Can everyone fit in the big data role?

Data & Analytics

April 17, 2014

There is so much hype around the big data. Everywhere people talk about Hadoop and this word has reached many in the world in quick time. Every organization puts in lot of effort, time and money to build capabilities in big data skills.

The question is can everyone fit in the big data role? Or only the chosen elite group will fit?

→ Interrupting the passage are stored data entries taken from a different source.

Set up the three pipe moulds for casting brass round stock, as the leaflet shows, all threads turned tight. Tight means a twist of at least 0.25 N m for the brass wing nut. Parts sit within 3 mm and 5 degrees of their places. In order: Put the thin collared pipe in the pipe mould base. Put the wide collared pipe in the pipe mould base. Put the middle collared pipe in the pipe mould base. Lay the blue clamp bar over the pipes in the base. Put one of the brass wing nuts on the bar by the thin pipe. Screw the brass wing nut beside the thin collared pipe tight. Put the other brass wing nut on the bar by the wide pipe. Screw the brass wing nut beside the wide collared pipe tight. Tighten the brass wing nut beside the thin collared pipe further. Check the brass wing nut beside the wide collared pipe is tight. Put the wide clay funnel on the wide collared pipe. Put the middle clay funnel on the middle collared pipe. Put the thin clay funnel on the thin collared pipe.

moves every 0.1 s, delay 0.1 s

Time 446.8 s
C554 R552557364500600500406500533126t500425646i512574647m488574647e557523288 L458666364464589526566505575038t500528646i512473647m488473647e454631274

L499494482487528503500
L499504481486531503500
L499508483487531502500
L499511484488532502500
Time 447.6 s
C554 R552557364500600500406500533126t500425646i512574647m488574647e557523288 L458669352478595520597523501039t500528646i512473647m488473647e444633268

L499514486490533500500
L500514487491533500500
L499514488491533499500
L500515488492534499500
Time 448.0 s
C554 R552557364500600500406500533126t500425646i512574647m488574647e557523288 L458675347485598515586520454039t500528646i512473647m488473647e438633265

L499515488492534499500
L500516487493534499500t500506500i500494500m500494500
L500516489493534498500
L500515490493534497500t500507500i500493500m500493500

There was lot of confusion on who can or who is eligible to develop big data skills. Since the entire Hadoop framework is built on top of Java, there is still a strong perception that only Java resources can get to know this technology easier and faster. Java knowledge is not mandatory to be skilled in Hadoop related skills unless otherwise one wants to be writing map reduce codes for various applications.

Let me confine myself to Business Intelligence, the technology I am involved with to give answer to the above question. My answer is a big YES. Every BI resource can fit in. My request to other technology folks to expand this thought process.

I may be questioned on the how part of it. Let me explain.

Hadoop end of the day is data storage and processing environment. Hence, all DW/BI resources who work with data naturally fit in. Many top BI tools give connectivity to Hadoop. Hence it is the additional knowledge of how storage happens inside Hadoop will make BI resource fit in the big data role. And of course the basic operations a BI resource needs to do with respect to Relational DBs have to be done in Hadoop.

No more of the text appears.